The problem seems to be that the newer versions supply a default scanner caching value of Integer.MAX_VALUE, which the older servers didn't have a checking guard against. When they receive such a numeric request, they try to construct a normal ArrayList of that arbitrary size in-memory which Java cannot do as the size exceeds the maximum allowed array size of a JVM. It therefore throws an OOME which combined with the configuration flag of 'Kill when OutOfMemory' destroys the RS with a kill -9 along with an OOME message in the RS's stdout file.

The enhancements of HBASE-11544 rearchitected around this by adding guards and other better ways of handling scanner requests. So if your server runs any release > CDH 5.5.0 which was the earliest to include this JIRA, it will not crash even if such a request came to it.

In your current situation, aside of a CDH upgrade, I think you can guard against a cascading automatic kill -9 from a rogue client request by disabling the check inside your CM -> HBase -> Configuration called "Kill When Out of Memory" for the RegionServers group. Save and restart all RegionServers after making this change.
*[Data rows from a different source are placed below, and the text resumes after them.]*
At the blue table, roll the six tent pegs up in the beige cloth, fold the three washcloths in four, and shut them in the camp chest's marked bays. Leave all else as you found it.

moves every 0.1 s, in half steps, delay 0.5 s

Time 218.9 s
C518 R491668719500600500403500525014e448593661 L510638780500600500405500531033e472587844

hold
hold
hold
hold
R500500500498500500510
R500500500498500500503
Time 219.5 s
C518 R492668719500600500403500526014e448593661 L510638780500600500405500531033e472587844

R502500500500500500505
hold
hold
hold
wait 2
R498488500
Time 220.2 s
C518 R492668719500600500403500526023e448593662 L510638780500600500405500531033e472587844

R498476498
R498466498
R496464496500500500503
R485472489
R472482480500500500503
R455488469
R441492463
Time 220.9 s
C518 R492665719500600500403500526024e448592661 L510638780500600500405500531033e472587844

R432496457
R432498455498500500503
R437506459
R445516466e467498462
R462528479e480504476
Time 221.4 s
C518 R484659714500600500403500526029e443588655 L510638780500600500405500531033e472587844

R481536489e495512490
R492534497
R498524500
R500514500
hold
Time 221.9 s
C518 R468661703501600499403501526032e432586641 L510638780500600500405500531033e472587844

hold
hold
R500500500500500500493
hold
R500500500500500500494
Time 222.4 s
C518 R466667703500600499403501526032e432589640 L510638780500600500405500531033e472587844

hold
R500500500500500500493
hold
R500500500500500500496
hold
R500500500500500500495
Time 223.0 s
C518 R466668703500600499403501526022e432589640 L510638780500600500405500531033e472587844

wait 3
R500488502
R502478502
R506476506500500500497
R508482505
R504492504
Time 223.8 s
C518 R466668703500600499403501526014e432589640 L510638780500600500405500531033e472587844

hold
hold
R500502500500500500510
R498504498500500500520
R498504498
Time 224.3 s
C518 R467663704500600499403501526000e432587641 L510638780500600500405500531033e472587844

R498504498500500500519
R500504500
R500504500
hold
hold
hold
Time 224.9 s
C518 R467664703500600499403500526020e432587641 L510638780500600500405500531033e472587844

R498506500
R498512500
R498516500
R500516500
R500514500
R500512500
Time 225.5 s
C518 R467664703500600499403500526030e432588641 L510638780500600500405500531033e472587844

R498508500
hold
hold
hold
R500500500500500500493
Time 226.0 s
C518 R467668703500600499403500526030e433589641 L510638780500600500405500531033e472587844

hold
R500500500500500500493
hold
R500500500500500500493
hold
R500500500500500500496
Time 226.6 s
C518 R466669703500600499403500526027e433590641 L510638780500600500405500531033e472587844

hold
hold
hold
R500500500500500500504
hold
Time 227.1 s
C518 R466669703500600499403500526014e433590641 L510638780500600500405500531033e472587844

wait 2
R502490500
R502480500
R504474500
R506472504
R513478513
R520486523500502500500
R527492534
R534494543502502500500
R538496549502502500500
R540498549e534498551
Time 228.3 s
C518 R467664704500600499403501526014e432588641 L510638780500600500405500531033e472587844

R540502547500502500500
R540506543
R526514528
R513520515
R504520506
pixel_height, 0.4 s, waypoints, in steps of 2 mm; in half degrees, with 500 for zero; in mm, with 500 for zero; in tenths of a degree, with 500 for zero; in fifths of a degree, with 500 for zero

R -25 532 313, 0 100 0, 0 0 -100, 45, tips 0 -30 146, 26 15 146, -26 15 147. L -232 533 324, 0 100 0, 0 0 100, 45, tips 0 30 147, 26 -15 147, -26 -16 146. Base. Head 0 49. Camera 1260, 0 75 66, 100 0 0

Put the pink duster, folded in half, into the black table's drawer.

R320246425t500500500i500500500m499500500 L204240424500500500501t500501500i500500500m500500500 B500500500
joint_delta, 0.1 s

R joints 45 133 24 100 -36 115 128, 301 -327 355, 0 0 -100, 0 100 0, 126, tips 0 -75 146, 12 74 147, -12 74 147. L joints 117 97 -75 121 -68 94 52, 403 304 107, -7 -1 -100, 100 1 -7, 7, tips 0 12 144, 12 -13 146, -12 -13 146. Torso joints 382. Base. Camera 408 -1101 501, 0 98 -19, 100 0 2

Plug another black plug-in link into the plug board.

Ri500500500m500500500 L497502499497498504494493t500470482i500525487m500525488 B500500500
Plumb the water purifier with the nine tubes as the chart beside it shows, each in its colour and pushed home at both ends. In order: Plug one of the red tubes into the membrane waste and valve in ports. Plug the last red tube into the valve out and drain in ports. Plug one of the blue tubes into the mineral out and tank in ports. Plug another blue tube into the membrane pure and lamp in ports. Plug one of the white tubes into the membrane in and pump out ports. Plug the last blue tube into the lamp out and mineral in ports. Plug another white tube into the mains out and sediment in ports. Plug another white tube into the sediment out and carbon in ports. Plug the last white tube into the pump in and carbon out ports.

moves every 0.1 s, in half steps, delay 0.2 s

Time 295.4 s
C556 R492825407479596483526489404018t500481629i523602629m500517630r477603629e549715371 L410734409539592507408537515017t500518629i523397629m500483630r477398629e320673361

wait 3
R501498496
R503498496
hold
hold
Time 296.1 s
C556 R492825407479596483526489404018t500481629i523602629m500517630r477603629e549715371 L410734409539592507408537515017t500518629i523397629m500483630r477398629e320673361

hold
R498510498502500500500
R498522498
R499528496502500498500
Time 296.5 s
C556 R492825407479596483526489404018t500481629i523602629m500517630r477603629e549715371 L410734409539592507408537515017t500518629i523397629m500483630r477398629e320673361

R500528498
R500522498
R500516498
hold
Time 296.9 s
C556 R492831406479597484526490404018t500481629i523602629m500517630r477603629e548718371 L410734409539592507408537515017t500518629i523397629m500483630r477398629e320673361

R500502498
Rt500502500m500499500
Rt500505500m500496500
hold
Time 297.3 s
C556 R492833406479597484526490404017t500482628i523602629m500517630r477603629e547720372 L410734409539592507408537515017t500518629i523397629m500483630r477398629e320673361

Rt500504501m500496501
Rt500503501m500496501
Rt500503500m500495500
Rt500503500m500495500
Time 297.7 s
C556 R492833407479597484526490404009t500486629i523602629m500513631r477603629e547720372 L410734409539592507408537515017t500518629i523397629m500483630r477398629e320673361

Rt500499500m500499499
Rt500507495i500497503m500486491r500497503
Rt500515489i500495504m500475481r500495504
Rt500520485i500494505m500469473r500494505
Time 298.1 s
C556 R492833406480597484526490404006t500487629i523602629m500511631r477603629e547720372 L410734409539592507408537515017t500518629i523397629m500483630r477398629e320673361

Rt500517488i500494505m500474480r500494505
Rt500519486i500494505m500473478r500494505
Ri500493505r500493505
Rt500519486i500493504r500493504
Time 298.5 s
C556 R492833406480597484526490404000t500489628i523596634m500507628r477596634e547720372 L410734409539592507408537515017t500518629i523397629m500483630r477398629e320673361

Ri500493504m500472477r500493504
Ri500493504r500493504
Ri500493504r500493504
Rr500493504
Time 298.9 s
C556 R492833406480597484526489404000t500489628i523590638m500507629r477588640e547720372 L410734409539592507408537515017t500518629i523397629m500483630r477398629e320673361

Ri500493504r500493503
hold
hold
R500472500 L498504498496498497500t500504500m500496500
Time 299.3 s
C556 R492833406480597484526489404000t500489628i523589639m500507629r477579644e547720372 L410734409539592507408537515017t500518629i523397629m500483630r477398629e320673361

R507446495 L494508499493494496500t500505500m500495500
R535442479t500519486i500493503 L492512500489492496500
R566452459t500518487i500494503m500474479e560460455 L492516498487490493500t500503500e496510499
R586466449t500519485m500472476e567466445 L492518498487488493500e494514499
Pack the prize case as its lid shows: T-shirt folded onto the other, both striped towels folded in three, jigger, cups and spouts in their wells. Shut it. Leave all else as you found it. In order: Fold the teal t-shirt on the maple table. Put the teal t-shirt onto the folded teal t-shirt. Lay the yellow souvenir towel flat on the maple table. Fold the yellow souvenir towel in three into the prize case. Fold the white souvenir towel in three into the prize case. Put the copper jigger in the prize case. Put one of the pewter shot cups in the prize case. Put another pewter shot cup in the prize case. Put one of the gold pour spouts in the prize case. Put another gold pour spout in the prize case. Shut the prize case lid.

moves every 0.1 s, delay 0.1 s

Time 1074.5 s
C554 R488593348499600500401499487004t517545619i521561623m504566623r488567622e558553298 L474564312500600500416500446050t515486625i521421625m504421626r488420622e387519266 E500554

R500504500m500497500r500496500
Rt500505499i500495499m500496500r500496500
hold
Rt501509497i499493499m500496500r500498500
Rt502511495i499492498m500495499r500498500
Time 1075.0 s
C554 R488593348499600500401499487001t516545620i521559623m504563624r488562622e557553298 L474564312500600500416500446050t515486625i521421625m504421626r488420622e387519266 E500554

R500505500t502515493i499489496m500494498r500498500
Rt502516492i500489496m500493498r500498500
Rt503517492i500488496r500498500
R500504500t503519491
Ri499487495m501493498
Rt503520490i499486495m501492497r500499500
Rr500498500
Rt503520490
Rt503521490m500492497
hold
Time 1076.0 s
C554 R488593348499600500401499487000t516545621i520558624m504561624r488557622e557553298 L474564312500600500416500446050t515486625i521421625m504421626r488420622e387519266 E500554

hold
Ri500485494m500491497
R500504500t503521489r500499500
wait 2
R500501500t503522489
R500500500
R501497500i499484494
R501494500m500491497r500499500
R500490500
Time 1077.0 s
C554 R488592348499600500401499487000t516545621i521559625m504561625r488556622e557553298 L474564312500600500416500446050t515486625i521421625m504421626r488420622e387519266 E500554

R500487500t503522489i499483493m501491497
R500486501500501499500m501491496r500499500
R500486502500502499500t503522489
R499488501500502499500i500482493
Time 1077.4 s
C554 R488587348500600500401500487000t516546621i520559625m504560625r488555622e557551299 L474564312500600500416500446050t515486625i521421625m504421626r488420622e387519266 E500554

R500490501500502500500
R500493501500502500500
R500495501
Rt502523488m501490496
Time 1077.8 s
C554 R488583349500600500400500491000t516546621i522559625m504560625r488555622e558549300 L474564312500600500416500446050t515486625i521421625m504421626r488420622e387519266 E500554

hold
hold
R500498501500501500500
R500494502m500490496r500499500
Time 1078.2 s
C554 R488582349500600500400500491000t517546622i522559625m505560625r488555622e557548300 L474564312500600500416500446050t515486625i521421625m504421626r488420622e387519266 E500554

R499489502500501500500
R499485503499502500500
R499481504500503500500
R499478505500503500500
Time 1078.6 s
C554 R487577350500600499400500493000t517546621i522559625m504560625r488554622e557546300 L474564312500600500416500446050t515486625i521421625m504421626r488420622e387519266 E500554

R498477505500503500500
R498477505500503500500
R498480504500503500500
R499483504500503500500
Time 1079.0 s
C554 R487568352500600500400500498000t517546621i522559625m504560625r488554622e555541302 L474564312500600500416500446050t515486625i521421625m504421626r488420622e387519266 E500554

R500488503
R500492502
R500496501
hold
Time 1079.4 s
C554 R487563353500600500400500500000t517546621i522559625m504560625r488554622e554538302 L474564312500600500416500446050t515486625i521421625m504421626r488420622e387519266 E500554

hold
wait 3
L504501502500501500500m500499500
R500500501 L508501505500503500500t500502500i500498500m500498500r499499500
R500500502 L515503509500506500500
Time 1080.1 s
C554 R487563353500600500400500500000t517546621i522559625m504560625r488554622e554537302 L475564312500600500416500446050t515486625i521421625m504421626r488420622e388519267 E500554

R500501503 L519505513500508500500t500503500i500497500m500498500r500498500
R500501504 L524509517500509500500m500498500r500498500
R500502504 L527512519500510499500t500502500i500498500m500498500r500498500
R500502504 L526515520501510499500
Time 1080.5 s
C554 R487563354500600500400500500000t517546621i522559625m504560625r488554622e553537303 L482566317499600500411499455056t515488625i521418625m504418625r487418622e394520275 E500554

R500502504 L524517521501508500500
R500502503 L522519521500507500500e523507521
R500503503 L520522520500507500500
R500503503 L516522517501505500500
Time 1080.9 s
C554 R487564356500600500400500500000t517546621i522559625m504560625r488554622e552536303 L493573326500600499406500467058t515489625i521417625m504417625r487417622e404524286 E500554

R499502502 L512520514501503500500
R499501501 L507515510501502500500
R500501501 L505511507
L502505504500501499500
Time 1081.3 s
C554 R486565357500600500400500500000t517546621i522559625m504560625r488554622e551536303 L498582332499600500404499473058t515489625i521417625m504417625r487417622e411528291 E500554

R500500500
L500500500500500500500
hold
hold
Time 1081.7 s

If any fatal OOMEs occur in important threads within the RS it is already designed to go down, but a client-request OOME can be safely ignored with this flag unset.

Once you upgrade, you can revert it back to the default value of enabled, as the issue wouldn't occur on newer HBase versions.

Does this help?

avatar
Rising Star
We are about to perform planned upgrade of the cluster to 5.9 thus the problem will be solved.
It is great to know that the issue will become irrelevant.

Thanks, Harsh. A fantastic clarification!